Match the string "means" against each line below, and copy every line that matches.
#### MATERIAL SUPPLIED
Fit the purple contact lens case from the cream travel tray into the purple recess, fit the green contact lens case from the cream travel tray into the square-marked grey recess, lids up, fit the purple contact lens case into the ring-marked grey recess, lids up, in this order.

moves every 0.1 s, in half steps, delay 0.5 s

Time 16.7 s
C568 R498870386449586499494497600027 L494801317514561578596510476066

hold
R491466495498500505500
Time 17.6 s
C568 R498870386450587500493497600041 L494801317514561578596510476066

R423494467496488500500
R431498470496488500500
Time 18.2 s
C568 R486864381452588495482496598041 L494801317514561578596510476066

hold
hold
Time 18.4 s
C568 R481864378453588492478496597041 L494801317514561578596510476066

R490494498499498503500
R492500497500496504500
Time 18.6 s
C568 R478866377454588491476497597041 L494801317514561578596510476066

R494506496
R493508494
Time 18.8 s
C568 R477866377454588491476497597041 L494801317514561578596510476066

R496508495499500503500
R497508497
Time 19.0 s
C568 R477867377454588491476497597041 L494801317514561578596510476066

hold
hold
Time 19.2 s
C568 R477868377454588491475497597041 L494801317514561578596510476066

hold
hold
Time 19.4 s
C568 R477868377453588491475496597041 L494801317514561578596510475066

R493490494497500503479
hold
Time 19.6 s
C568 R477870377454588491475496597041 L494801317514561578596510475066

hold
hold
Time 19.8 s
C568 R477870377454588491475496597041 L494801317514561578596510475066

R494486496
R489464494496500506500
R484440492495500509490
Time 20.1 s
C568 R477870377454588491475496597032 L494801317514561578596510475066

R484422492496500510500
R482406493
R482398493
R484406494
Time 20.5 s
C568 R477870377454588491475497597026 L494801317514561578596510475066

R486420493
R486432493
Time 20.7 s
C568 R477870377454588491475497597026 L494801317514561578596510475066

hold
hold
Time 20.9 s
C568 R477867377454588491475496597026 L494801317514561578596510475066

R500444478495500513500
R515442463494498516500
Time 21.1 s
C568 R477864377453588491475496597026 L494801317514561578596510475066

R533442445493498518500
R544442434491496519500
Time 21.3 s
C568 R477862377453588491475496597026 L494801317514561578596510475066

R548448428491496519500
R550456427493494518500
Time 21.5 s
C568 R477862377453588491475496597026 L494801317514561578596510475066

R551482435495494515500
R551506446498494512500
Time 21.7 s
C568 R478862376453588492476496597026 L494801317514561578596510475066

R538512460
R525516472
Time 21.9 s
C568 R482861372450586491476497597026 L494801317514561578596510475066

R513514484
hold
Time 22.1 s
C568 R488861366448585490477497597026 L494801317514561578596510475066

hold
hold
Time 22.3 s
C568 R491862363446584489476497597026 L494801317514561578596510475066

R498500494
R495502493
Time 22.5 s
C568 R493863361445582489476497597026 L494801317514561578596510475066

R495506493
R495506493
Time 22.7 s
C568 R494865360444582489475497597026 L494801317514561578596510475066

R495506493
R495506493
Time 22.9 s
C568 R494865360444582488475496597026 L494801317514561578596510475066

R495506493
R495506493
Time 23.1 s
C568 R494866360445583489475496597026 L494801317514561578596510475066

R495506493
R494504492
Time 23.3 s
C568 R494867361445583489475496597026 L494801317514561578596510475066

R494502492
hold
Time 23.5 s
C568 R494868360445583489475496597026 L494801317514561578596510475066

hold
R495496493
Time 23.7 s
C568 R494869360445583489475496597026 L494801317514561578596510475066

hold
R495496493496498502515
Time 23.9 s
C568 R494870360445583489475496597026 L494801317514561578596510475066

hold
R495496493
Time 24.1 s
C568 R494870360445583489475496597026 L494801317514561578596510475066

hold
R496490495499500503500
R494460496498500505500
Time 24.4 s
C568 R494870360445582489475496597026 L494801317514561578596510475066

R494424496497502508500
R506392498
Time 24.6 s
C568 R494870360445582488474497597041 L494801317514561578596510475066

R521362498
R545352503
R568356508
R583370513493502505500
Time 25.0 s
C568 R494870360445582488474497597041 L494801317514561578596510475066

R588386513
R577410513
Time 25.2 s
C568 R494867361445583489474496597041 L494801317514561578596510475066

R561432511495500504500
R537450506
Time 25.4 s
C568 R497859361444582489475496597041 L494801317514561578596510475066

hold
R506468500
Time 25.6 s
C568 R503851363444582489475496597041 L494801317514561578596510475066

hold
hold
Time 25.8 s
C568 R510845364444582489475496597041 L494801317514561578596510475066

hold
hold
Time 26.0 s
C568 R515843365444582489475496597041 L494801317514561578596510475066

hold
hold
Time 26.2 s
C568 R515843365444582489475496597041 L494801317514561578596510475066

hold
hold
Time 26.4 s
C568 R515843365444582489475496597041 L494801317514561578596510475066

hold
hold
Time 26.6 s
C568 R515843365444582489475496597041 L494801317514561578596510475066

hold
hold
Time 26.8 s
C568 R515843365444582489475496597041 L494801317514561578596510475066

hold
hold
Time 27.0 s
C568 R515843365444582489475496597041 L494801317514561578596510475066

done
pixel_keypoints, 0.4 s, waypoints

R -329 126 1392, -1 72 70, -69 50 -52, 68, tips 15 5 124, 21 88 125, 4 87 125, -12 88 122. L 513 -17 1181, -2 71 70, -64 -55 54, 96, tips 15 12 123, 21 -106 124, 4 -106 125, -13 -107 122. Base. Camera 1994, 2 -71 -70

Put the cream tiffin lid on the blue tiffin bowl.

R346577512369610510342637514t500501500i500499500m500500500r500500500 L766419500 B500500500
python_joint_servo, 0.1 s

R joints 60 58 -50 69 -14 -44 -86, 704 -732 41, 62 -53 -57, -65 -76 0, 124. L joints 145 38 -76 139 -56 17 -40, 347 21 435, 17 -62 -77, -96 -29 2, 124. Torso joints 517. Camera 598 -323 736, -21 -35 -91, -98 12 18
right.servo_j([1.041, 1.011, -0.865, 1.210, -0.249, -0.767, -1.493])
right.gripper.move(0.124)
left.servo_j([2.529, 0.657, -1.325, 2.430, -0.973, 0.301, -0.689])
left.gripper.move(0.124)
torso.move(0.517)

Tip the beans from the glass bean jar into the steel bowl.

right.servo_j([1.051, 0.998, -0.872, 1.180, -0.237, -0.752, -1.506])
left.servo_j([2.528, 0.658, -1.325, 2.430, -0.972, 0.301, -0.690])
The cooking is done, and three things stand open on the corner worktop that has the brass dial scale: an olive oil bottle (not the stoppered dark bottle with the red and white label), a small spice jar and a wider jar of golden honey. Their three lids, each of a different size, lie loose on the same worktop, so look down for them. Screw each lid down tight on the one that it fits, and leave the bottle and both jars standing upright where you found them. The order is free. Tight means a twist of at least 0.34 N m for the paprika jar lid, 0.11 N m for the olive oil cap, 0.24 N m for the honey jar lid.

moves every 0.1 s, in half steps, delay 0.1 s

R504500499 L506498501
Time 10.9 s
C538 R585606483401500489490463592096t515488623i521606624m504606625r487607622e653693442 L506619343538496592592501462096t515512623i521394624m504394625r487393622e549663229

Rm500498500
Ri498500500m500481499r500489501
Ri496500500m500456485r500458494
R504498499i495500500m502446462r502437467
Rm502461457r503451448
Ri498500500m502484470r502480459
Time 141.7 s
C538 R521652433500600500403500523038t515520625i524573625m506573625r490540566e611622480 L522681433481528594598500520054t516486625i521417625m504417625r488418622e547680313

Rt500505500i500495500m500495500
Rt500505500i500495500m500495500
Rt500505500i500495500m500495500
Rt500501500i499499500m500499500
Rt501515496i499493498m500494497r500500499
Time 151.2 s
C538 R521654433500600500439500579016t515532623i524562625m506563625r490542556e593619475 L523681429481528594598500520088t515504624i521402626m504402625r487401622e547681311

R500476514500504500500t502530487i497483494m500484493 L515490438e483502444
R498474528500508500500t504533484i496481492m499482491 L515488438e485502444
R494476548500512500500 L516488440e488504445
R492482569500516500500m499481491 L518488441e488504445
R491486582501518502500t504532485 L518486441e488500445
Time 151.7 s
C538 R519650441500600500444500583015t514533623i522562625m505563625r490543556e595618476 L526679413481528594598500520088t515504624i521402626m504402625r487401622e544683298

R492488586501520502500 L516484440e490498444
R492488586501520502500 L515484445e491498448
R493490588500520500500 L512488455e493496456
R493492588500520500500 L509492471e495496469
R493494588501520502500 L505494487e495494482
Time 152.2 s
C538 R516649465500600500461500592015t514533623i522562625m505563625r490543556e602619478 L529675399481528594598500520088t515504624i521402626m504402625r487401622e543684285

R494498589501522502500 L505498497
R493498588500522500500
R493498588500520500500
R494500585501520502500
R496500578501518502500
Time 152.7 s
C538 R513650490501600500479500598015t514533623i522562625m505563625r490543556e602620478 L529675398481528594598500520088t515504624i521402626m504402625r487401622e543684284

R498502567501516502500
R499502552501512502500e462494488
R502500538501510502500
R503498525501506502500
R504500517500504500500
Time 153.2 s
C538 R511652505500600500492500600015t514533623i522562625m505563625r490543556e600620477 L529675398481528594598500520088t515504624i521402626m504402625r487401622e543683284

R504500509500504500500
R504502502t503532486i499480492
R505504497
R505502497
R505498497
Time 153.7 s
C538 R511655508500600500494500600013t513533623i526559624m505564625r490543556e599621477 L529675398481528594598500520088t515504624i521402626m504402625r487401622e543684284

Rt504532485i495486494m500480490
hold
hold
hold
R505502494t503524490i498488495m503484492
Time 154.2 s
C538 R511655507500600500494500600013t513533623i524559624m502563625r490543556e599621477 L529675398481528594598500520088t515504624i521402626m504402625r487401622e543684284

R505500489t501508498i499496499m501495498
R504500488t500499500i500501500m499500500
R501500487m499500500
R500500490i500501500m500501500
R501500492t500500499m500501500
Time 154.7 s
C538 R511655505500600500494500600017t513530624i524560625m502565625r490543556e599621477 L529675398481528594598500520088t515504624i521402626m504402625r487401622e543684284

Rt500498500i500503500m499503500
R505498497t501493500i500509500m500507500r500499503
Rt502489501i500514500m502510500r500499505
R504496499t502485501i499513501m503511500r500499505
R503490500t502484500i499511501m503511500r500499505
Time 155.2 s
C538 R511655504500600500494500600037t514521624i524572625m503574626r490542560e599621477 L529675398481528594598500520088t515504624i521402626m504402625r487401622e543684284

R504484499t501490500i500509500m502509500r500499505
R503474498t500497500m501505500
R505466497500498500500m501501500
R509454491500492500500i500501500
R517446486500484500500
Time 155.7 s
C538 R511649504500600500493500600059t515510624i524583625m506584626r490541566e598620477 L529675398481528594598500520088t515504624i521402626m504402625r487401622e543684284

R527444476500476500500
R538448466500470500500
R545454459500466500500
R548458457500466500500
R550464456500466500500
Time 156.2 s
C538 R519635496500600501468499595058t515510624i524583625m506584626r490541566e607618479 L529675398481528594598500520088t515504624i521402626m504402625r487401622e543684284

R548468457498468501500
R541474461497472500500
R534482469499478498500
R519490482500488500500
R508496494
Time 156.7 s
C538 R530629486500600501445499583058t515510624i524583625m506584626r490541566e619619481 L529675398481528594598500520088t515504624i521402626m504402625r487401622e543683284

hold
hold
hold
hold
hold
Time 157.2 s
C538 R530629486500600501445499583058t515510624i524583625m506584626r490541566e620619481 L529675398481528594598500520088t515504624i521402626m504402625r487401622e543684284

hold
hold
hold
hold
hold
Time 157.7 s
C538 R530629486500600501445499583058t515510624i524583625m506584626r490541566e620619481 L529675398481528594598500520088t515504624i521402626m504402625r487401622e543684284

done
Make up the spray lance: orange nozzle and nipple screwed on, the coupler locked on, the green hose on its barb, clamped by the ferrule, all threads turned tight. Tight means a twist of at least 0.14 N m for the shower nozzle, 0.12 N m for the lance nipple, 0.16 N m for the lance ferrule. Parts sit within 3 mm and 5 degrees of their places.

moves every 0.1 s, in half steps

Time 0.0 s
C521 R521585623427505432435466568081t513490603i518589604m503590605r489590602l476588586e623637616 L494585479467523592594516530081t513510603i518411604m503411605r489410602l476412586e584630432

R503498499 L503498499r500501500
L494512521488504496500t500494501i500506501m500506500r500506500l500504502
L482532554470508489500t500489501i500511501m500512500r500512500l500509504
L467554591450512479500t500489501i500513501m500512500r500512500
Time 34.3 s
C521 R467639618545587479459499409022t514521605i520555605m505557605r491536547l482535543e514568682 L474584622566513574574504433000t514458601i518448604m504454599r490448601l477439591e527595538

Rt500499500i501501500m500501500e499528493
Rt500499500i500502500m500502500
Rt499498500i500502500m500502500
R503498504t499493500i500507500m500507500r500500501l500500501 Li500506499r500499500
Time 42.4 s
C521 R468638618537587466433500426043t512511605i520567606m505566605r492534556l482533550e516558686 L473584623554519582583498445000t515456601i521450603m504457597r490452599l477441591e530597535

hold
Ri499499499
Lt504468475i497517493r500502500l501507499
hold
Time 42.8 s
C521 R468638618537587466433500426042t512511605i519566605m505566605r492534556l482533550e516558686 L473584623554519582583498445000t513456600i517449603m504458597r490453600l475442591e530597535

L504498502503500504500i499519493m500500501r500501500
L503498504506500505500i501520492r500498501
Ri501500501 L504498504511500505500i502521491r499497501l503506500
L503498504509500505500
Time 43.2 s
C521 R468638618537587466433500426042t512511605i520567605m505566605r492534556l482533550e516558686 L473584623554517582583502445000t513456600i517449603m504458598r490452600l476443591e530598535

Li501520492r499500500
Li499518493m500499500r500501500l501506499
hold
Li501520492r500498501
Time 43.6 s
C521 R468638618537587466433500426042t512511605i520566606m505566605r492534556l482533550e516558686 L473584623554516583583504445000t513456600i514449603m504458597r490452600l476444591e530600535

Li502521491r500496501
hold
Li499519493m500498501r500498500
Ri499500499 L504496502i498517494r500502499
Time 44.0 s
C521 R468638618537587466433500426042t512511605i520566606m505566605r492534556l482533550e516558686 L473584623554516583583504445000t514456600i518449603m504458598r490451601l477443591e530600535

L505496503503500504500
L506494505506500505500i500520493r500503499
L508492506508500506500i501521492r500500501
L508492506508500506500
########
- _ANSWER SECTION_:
The cooking is done, and three things stand open on the corner worktop that has the brass dial scale: an olive oil bottle (not the stoppered dark bottle with the red and white label), a small spice jar and a wider jar of golden honey. Their three lids, each of a different size, lie loose on the same worktop, so look down for them. Screw each lid down tight on the one that it fits, and leave the bottle and both jars standing upright where you found them. The order is free. Tight means a twist of at least 0.34 N m for the paprika jar lid, 0.11 N m for the olive oil cap, 0.24 N m for the honey jar lid.
Make up the spray lance: orange nozzle and nipple screwed on, the coupler locked on, the green hose on its barb, clamped by the ferrule, all threads turned tight. Tight means a twist of at least 0.14 N m for the shower nozzle, 0.12 N m for the lance nipple, 0.16 N m for the lance ferrule. Parts sit within 3 mm and 5 degrees of their places.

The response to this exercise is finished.